|
I know this is an unusual circumstance, but what do you do if your child has had the full neuropsych testing within a year of applying to private schools and the results are that there's no diagnosis? We have a child who we thought might have some ADD, so we had him tested, and the results were just a very smart kid, with no particular significant results. Some anxiety, which accounted for the symptoms we were seeing, but that seems to have resolved by itself since then anyway. But they do the WISC as part of the testing, and now we're in the position of 1) not being able to do the WISC again because it's within one year of the last time, and 2) the report we have includes ALL the neuropsych testing. So it's just different from what everyone else has -- the nice little WISC report and write up. Ours is from Hopkins, not one of the private testers so it's just much more clinical. And we're a little worried that the fact that we did the whole testing may make the school think there's an issue that isn't there. (We chose to do the testing ourselves, it wasn't recommended by the child's school or anything, so it wouldn't come up otherwise.)

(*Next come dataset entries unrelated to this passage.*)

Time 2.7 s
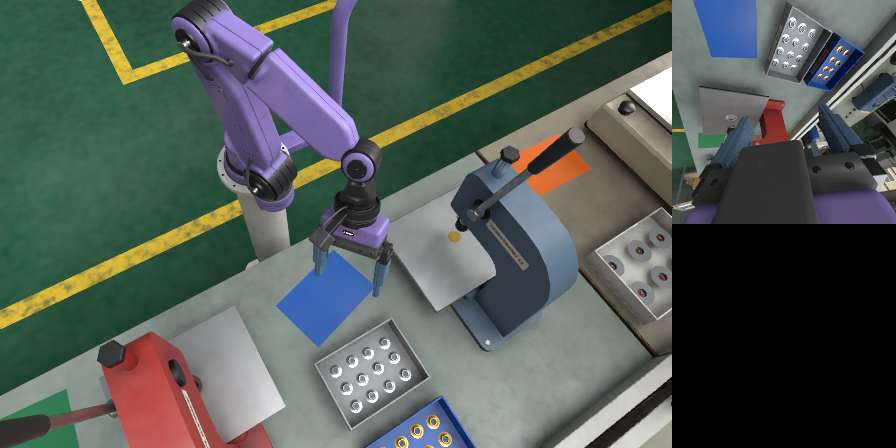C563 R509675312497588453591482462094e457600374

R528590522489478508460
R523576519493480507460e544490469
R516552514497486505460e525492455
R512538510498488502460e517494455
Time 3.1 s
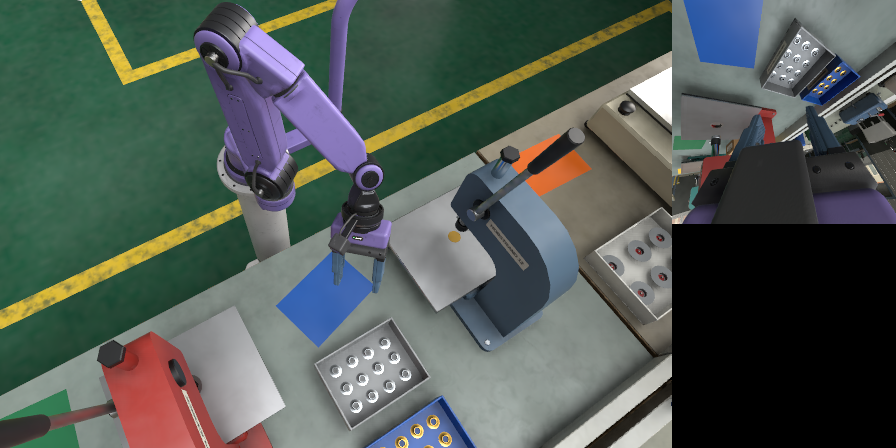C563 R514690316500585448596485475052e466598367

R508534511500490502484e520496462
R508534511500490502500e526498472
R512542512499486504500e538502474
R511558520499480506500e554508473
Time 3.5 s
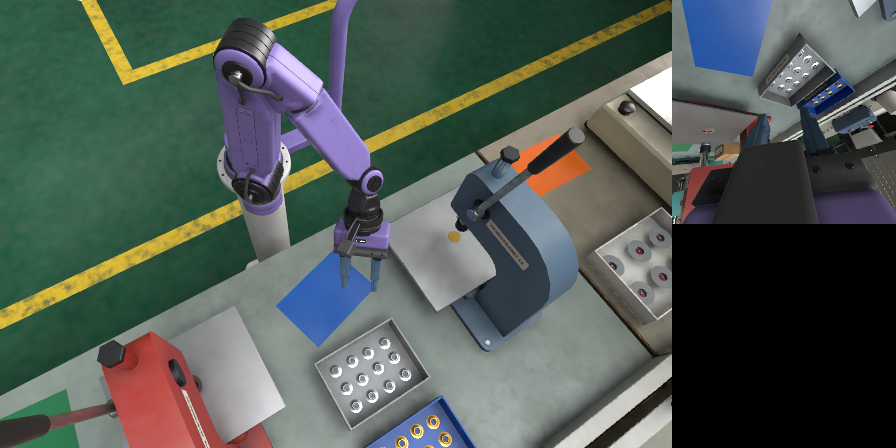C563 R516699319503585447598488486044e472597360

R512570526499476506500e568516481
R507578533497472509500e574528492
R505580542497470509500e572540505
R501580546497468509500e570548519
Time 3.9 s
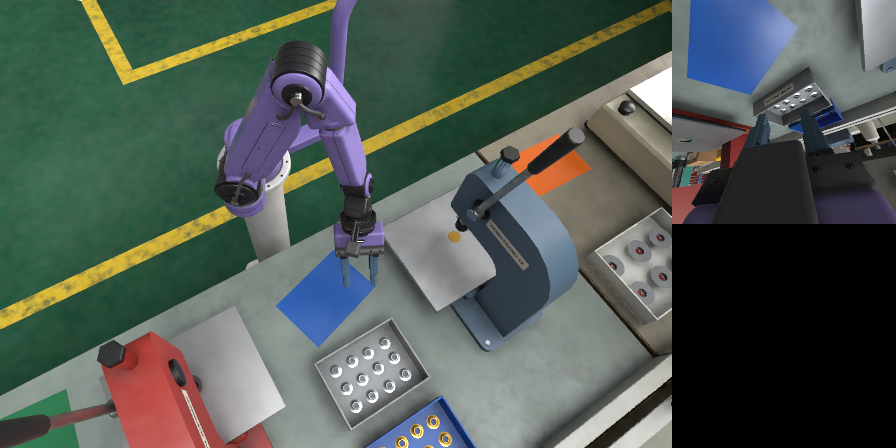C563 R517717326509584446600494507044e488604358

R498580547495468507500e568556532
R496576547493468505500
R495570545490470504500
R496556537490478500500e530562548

It seems like things are so competitive that anything can disqualify a kid these days. |
| Many schools let you submit SSAT or ISEE or WISC. If you don't want to submit the entire neuropsych report, you can always submit the SSAT or ISEE instead. |
| Contact the tester and see if they will write you a condensed report that only addresses the part the admissions testing would address. They may charge you a fee, but I don't see why they couldn't. |
| Can't do the sat because only second grade. Can ask Hopkins for the truncated report but I don't know if they do that. |
I was told by our tester (not Hopkins) that it was possible to include just the educational portions, but it would have to include a disclaimer that it was part of a larger neuropsych. We decided that any admissions office would see that and ask for the whole thing, so we just submitted the whole thing. |
| I am a neuropsychologist and would be happy to do that for a family. Just contact your clinician, it would take less then 30 minutes to create a "WISC TEST RESULTS" and it would be an individual clinicians decision on whether or not to include the note if it was part of a larger eval....... |
| Our psychologist said she would write a condensed report if needed because all they ask for is a WISC. So other students aren't always submitting additional testing even if they found something. |
| I agree, see if you can get a WISC-only report; you have no obligation to report analyses that weren't asked for, and which didn't turn up a diagnosis. |
| Do you have the tester's private email or number at KKI?Getting a WISC only report from Hopkins maybe challenging. |
| Since the neuropsych was done at Hopkins, I would just submit the entire report bc otherwise the school may think you are hiding something. |
Yes, I think we have to submit the entire report, because even if the tester does the truncated one, I think it would be strange to come from KKI and they'd think we were hiding something. Has anyone had this experience? Do you think that it hinders he application? I know that logically it shouldn't. In some ways, they should look MORE favorably on it (if they aren't friendly to kids with learning challenges -- which don't get me started on that anyway) because the kid's been thoroughly evaluated and found to not have an issue. But somehow I doubt that's how it really works out. |
we submitted everything. i look at it this way: if they can't handle my kid, i want to know that before we put my kid there. how horrible would it be to place your kid in a school that may have issues handling their specific needs. but, i am a lay the cards out on the table kind of person and don't sugarcoat, so YMMV. |
I tend to agree, it's just that in this case the result was that the kid doesn't have any particular needs other than just neurotypical stuff. If there were a diagnosis, or an issue flagged or something, then I'd *definitely* submit everything, because I totally agree with you -- I don't want to end up somewhere that can't handle it. But this is a weird situation where that's not the case, but we have this big testing report. |
|
I think applying for third grade? which is generally not an entry yr will be more of a factor in admissions than submitting the entire report that does not show any issues.